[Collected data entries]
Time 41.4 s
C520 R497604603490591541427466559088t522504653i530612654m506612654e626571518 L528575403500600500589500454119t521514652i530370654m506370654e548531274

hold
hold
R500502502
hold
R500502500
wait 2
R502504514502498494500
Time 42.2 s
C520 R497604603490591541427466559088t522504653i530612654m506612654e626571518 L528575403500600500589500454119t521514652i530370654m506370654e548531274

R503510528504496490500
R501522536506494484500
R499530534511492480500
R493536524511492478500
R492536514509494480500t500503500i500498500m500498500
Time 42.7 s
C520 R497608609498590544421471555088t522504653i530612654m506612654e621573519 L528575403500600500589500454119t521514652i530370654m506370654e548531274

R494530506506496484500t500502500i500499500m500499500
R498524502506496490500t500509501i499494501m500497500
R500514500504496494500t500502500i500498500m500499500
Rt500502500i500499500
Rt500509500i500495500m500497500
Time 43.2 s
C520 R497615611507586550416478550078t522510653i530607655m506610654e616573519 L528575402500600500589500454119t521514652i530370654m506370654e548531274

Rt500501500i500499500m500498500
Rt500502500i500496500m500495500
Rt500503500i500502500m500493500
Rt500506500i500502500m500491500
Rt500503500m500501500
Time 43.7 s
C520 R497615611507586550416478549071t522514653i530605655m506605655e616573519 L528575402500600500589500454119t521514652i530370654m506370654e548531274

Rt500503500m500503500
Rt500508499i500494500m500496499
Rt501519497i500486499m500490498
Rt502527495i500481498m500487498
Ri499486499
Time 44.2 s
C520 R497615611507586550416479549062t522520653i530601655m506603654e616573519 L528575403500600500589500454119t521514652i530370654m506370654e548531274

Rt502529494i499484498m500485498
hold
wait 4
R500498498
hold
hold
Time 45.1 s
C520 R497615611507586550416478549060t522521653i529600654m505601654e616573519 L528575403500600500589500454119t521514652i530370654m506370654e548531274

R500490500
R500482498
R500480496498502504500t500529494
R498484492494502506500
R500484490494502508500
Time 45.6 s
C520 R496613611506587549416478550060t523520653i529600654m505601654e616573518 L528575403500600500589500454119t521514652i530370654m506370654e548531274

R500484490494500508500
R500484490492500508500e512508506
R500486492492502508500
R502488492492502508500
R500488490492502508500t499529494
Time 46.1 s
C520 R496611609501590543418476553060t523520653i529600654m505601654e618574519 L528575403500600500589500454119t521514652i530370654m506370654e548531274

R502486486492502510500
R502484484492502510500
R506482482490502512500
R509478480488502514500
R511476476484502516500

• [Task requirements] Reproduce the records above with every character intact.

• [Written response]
Time 41.4 s
C520 R497604603490591541427466559088t522504653i530612654m506612654e626571518 L528575403500600500589500454119t521514652i530370654m506370654e548531274

hold
hold
R500502502
hold
R500502500
wait 2
R502504514502498494500
Time 42.2 s
C520 R497604603490591541427466559088t522504653i530612654m506612654e626571518 L528575403500600500589500454119t521514652i530370654m506370654e548531274

R503510528504496490500
R501522536506494484500
R499530534511492480500
R493536524511492478500
R492536514509494480500t500503500i500498500m500498500
Time 42.7 s
C520 R497608609498590544421471555088t522504653i530612654m506612654e621573519 L528575403500600500589500454119t521514652i530370654m506370654e548531274

R494530506506496484500t500502500i500499500m500499500
R498524502506496490500t500509501i499494501m500497500
R500514500504496494500t500502500i500498500m500499500
Rt500502500i500499500
Rt500509500i500495500m500497500
Time 43.2 s
C520 R497615611507586550416478550078t522510653i530607655m506610654e616573519 L528575402500600500589500454119t521514652i530370654m506370654e548531274

Rt500501500i500499500m500498500
Rt500502500i500496500m500495500
Rt500503500i500502500m500493500
Rt500506500i500502500m500491500
Rt500503500m500501500
Time 43.7 s
C520 R497615611507586550416478549071t522514653i530605655m506605655e616573519 L528575402500600500589500454119t521514652i530370654m506370654e548531274

Rt500503500m500503500
Rt500508499i500494500m500496499
Rt501519497i500486499m500490498
Rt502527495i500481498m500487498
Ri499486499
Time 44.2 s
C520 R497615611507586550416479549062t522520653i530601655m506603654e616573519 L528575403500600500589500454119t521514652i530370654m506370654e548531274

Rt502529494i499484498m500485498
hold
wait 4
R500498498
hold
hold
Time 45.1 s
C520 R497615611507586550416478549060t522521653i529600654m505601654e616573519 L528575403500600500589500454119t521514652i530370654m506370654e548531274

R500490500
R500482498
R500480496498502504500t500529494
R498484492494502506500
R500484490494502508500
Time 45.6 s
C520 R496613611506587549416478550060t523520653i529600654m505601654e616573518 L528575403500600500589500454119t521514652i530370654m506370654e548531274

R500484490494500508500
R500484490492500508500e512508506
R500486492492502508500
R502488492492502508500
R500488490492502508500t499529494
Time 46.1 s
C520 R496611609501590543418476553060t523520653i529600654m505601654e618574519 L528575403500600500589500454119t521514652i530370654m506370654e548531274

R502486486492502510500
R502484484492502510500
R506482482490502512500
R509478480488502514500
R511476476484502516500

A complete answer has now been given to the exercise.